Legal

Privacy Notice

How CartLink handles account, checkout, payment, receipt, and analytics data.

Last updated: 2 June 2026

This Privacy Notice is a starter notice and should be reviewed before production use.

This Privacy Notice explains how CartLink may collect, use, disclose, retain, and protect personal data.

1.

Who this notice applies to

This notice applies to CartLink account users, workspace members, sellers, customers who open checkout links, and visitors to public CartLink pages.

2.

Personal data we collect

We may collect account details, workspace and store details, contact channels, checkout customer details, payment references, receipts, subscription records, audit records, and support messages.

3.

Checkout and analytics data

When a customer opens a CartLink checkout page, we may log checkout page views, selected payment method, QR download clicks, payment proof clicks, gateway payment clicks, receipt views, receipt downloads, referral clicks, IP address, user agent, referer URL, approximate device/browser information, and anonymous visitor identifiers.

4.

How we use personal data

We use personal data to provide checkout links, process or verify payments, issue receipts, manage subscriptions, secure accounts, maintain audit logs, provide analytics to sellers, improve the service, and communicate service updates.

5.

Seller responsibilities

Sellers are responsible for ensuring they have a lawful basis or valid permission to collect and use customer information entered through their checkout links.

6.

Payment providers and third parties

If a seller connects ToyyibPay or another payment provider, payment-related data may be sent to that provider to create payment pages, process payments, verify callbacks, and issue receipts.

7.

Disclosure

We may disclose data to payment providers, hosting providers, email providers, analytics or security providers if used, professional advisers, authorities where legally required, and authorised workspace users.

8.

Cookies and identifiers

We may use cookies or similar identifiers to keep users signed in, protect accounts, remember checkout visitors, support repeat-customer prefill where enabled, and measure checkout activity.

9.

Security and retention

We apply reasonable technical and organisational safeguards. Personal data is retained only as long as needed for service, legal, accounting, audit, and dispute purposes.

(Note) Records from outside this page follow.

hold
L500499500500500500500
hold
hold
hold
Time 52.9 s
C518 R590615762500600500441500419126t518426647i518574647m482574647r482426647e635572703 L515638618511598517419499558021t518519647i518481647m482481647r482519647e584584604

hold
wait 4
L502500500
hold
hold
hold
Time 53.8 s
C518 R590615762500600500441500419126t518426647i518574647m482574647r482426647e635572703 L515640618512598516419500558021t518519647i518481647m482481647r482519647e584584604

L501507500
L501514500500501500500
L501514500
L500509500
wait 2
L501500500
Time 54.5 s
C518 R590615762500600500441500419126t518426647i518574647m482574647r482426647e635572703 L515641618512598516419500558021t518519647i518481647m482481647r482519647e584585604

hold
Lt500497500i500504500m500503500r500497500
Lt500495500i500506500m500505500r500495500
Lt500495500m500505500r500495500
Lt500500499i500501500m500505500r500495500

Some records, including payment records, receipts, audit logs, security logs, and subscription records, may be retained even after an account or workspace is closed where required for legal, accounting, audit, dispute, or fraud-prevention purposes.

10.

Your choices and access rights

You may request access, correction, or deletion where applicable. Some records may need to be retained for legal, audit, payment, accounting, dispute, security, or fraud-prevention reasons.

11.

International processing

Some providers may process data outside Malaysia. Where this happens, we rely on contractual, technical, and organisational safeguards appropriate to the service.

12.

Contact

For privacy requests, contact the CartLink administrator using the official support channel published by the business.